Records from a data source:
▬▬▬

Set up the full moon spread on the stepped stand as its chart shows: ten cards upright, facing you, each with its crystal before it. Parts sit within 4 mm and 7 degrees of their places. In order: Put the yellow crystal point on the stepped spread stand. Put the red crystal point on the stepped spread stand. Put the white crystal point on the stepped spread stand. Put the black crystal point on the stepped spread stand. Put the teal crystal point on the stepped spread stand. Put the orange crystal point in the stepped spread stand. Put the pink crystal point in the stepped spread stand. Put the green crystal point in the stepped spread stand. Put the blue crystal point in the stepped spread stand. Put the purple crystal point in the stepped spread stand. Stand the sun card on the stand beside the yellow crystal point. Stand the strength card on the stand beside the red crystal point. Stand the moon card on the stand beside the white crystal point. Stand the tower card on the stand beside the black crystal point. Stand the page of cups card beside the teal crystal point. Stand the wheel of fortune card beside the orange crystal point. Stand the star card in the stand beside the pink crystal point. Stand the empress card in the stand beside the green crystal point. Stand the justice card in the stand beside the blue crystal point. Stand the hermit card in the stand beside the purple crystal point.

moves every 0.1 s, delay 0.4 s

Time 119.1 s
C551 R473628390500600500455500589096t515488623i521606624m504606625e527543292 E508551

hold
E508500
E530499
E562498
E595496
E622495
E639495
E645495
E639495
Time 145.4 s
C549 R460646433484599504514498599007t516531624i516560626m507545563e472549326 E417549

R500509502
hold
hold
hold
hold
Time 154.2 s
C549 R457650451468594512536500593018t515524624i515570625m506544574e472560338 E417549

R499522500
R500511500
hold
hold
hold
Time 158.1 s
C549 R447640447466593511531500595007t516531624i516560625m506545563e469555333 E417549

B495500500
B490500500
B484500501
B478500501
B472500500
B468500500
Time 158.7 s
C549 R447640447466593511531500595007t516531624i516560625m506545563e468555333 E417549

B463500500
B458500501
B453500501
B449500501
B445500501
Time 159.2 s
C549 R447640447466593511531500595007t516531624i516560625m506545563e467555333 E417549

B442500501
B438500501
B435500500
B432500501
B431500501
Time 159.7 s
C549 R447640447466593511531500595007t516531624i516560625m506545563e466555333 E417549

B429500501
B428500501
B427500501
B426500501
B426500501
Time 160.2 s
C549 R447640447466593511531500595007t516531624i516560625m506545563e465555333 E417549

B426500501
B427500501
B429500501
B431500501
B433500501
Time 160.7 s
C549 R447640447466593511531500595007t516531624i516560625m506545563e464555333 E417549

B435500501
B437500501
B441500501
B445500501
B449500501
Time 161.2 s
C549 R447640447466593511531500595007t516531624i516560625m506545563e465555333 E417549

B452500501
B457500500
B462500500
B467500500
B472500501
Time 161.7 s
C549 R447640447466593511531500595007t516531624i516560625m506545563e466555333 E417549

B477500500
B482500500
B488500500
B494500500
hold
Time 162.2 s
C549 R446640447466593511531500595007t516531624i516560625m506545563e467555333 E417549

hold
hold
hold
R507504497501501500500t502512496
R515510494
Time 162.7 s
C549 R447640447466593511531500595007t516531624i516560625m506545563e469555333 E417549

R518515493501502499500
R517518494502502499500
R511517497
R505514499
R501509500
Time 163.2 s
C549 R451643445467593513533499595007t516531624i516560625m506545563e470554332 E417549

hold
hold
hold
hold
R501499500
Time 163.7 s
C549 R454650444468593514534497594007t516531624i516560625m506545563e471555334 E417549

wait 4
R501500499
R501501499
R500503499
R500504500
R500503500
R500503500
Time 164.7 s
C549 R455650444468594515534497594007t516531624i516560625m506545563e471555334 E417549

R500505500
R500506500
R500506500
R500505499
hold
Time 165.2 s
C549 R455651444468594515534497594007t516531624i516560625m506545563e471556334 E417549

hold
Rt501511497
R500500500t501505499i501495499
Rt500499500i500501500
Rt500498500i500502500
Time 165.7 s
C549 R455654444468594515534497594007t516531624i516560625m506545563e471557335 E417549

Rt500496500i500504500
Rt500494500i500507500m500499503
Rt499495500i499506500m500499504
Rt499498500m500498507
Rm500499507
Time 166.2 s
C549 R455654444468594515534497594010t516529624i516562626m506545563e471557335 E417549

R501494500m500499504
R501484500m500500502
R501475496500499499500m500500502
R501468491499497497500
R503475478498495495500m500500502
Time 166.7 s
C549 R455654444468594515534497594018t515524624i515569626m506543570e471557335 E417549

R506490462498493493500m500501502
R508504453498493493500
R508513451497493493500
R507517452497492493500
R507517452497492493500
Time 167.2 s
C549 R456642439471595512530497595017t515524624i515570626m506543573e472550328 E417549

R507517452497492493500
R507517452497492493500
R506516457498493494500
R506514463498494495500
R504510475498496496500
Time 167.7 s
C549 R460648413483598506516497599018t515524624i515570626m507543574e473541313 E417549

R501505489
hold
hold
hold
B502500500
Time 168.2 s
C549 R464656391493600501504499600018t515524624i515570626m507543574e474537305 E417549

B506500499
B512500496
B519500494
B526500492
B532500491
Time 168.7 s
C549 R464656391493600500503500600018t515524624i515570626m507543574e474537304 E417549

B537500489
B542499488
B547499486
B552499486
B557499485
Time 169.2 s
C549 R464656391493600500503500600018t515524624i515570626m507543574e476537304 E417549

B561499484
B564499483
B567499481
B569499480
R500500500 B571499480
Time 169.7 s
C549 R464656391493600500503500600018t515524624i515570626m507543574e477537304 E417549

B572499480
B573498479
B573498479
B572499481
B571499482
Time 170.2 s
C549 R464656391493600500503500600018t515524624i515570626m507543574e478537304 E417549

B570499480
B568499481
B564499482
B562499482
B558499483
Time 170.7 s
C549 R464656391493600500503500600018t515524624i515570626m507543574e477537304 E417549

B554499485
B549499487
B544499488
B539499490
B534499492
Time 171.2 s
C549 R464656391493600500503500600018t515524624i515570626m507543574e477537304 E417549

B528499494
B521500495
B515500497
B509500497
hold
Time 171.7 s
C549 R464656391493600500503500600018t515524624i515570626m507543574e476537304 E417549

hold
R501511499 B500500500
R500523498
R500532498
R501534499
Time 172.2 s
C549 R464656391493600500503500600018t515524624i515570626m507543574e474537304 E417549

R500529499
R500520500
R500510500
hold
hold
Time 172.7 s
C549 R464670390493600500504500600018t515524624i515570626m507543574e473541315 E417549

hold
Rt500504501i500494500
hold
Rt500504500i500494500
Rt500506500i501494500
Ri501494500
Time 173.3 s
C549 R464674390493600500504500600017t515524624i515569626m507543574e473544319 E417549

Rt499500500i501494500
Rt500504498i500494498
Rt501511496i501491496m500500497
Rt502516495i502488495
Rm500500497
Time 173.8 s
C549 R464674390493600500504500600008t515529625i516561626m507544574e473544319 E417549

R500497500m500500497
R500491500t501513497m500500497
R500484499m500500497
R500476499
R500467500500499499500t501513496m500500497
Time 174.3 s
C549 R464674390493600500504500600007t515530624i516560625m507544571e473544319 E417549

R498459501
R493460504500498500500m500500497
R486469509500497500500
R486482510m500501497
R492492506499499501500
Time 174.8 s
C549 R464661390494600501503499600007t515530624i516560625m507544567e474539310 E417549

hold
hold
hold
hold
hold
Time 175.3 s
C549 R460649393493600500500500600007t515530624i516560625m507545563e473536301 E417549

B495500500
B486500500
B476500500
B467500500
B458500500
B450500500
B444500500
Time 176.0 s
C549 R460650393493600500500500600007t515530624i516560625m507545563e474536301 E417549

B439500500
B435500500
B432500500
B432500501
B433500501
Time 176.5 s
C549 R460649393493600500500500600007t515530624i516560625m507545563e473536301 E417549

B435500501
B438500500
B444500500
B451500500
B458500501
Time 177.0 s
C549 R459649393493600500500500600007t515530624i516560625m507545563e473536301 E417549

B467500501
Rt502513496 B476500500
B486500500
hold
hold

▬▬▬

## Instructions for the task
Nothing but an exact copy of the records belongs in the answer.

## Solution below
Set up the full moon spread on the stepped stand as its chart shows: ten cards upright, facing you, each with its crystal before it. Parts sit within 4 mm and 7 degrees of their places. In order: Put the yellow crystal point on the stepped spread stand. Put the red crystal point on the stepped spread stand. Put the white crystal point on the stepped spread stand. Put the black crystal point on the stepped spread stand. Put the teal crystal point on the stepped spread stand. Put the orange crystal point in the stepped spread stand. Put the pink crystal point in the stepped spread stand. Put the green crystal point in the stepped spread stand. Put the blue crystal point in the stepped spread stand. Put the purple crystal point in the stepped spread stand. Stand the sun card on the stand beside the yellow crystal point. Stand the strength card on the stand beside the red crystal point. Stand the moon card on the stand beside the white crystal point. Stand the tower card on the stand beside the black crystal point. Stand the page of cups card beside the teal crystal point. Stand the wheel of fortune card beside the orange crystal point. Stand the star card in the stand beside the pink crystal point. Stand the empress card in the stand beside the green crystal point. Stand the justice card in the stand beside the blue crystal point. Stand the hermit card in the stand beside the purple crystal point.

moves every 0.1 s, delay 0.4 s

Time 119.1 s
C551 R473628390500600500455500589096t515488623i521606624m504606625e527543292 E508551

hold
E508500
E530499
E562498
E595496
E622495
E639495
E645495
E639495
Time 145.4 s
C549 R460646433484599504514498599007t516531624i516560626m507545563e472549326 E417549

R500509502
hold
hold
hold
hold
Time 154.2 s
C549 R457650451468594512536500593018t515524624i515570625m506544574e472560338 E417549

R499522500
R500511500
hold
hold
hold
Time 158.1 s
C549 R447640447466593511531500595007t516531624i516560625m506545563e469555333 E417549

B495500500
B490500500
B484500501
B478500501
B472500500
B468500500
Time 158.7 s
C549 R447640447466593511531500595007t516531624i516560625m506545563e468555333 E417549

B463500500
B458500501
B453500501
B449500501
B445500501
Time 159.2 s
C549 R447640447466593511531500595007t516531624i516560625m506545563e467555333 E417549

B442500501
B438500501
B435500500
B432500501
B431500501
Time 159.7 s
C549 R447640447466593511531500595007t516531624i516560625m506545563e466555333 E417549

B429500501
B428500501
B427500501
B426500501
B426500501
Time 160.2 s
C549 R447640447466593511531500595007t516531624i516560625m506545563e465555333 E417549

B426500501
B427500501
B429500501
B431500501
B433500501
Time 160.7 s
C549 R447640447466593511531500595007t516531624i516560625m506545563e464555333 E417549

B435500501
B437500501
B441500501
B445500501
B449500501
Time 161.2 s
C549 R447640447466593511531500595007t516531624i516560625m506545563e465555333 E417549

B452500501
B457500500
B462500500
B467500500
B472500501
Time 161.7 s
C549 R447640447466593511531500595007t516531624i516560625m506545563e466555333 E417549

B477500500
B482500500
B488500500
B494500500
hold
Time 162.2 s
C549 R446640447466593511531500595007t516531624i516560625m506545563e467555333 E417549

hold
hold
hold
R507504497501501500500t502512496
R515510494
Time 162.7 s
C549 R447640447466593511531500595007t516531624i516560625m506545563e469555333 E417549

R518515493501502499500
R517518494502502499500
R511517497
R505514499
R501509500
Time 163.2 s
C549 R451643445467593513533499595007t516531624i516560625m506545563e470554332 E417549

hold
hold
hold
hold
R501499500
Time 163.7 s
C549 R454650444468593514534497594007t516531624i516560625m506545563e471555334 E417549

wait 4
R501500499
R501501499
R500503499
R500504500
R500503500
R500503500
Time 164.7 s
C549 R455650444468594515534497594007t516531624i516560625m506545563e471555334 E417549

R500505500
R500506500
R500506500
R500505499
hold
Time 165.2 s
C549 R455651444468594515534497594007t516531624i516560625m506545563e471556334 E417549

hold
Rt501511497
R500500500t501505499i501495499
Rt500499500i500501500
Rt500498500i500502500
Time 165.7 s
C549 R455654444468594515534497594007t516531624i516560625m506545563e471557335 E417549

Rt500496500i500504500
Rt500494500i500507500m500499503
Rt499495500i499506500m500499504
Rt499498500m500498507
Rm500499507
Time 166.2 s
C549 R455654444468594515534497594010t516529624i516562626m506545563e471557335 E417549

R501494500m500499504
R501484500m500500502
R501475496500499499500m500500502
R501468491499497497500
R503475478498495495500m500500502
Time 166.7 s
C549 R455654444468594515534497594018t515524624i515569626m506543570e471557335 E417549

R506490462498493493500m500501502
R508504453498493493500
R508513451497493493500
R507517452497492493500
R507517452497492493500
Time 167.2 s
C549 R456642439471595512530497595017t515524624i515570626m506543573e472550328 E417549

R507517452497492493500
R507517452497492493500
R506516457498493494500
R506514463498494495500
R504510475498496496500
Time 167.7 s
C549 R460648413483598506516497599018t515524624i515570626m507543574e473541313 E417549

R501505489
hold
hold
hold
B502500500
Time 168.2 s
C549 R464656391493600501504499600018t515524624i515570626m507543574e474537305 E417549

B506500499
B512500496
B519500494
B526500492
B532500491
Time 168.7 s
C549 R464656391493600500503500600018t515524624i515570626m507543574e474537304 E417549

B537500489
B542499488
B547499486
B552499486
B557499485
Time 169.2 s
C549 R464656391493600500503500600018t515524624i515570626m507543574e476537304 E417549

B561499484
B564499483
B567499481
B569499480
R500500500 B571499480
Time 169.7 s
C549 R464656391493600500503500600018t515524624i515570626m507543574e477537304 E417549

B572499480
B573498479
B573498479
B572499481
B571499482
Time 170.2 s
C549 R464656391493600500503500600018t515524624i515570626m507543574e478537304 E417549

B570499480
B568499481
B564499482
B562499482
B558499483
Time 170.7 s
C549 R464656391493600500503500600018t515524624i515570626m507543574e477537304 E417549

B554499485
B549499487
B544499488
B539499490
B534499492
Time 171.2 s
C549 R464656391493600500503500600018t515524624i515570626m507543574e477537304 E417549

B528499494
B521500495
B515500497
B509500497
hold
Time 171.7 s
C549 R464656391493600500503500600018t515524624i515570626m507543574e476537304 E417549

hold
R501511499 B500500500
R500523498
R500532498
R501534499
Time 172.2 s
C549 R464656391493600500503500600018t515524624i515570626m507543574e474537304 E417549

R500529499
R500520500
R500510500
hold
hold
Time 172.7 s
C549 R464670390493600500504500600018t515524624i515570626m507543574e473541315 E417549

hold
Rt500504501i500494500
hold
Rt500504500i500494500
Rt500506500i501494500
Ri501494500
Time 173.3 s
C549 R464674390493600500504500600017t515524624i515569626m507543574e473544319 E417549

Rt499500500i501494500
Rt500504498i500494498
Rt501511496i501491496m500500497
Rt502516495i502488495
Rm500500497
Time 173.8 s
C549 R464674390493600500504500600008t515529625i516561626m507544574e473544319 E417549

R500497500m500500497
R500491500t501513497m500500497
R500484499m500500497
R500476499
R500467500500499499500t501513496m500500497
Time 174.3 s
C549 R464674390493600500504500600007t515530624i516560625m507544571e473544319 E417549

R498459501
R493460504500498500500m500500497
R486469509500497500500
R486482510m500501497
R492492506499499501500
Time 174.8 s
C549 R464661390494600501503499600007t515530624i516560625m507544567e474539310 E417549

hold
hold
hold
hold
hold
Time 175.3 s
C549 R460649393493600500500500600007t515530624i516560625m507545563e473536301 E417549

B495500500
B486500500
B476500500
B467500500
B458500500
B450500500
B444500500
Time 176.0 s
C549 R460650393493600500500500600007t515530624i516560625m507545563e474536301 E417549

B439500500
B435500500
B432500500
B432500501
B433500501
Time 176.5 s
C549 R460649393493600500500500600007t515530624i516560625m507545563e473536301 E417549

B435500501
B438500500
B444500500
B451500500
B458500501
Time 177.0 s
C549 R459649393493600500500500600007t515530624i516560625m507545563e473536301 E417549

B467500501
Rt502513496 B476500500
B486500500
hold
hold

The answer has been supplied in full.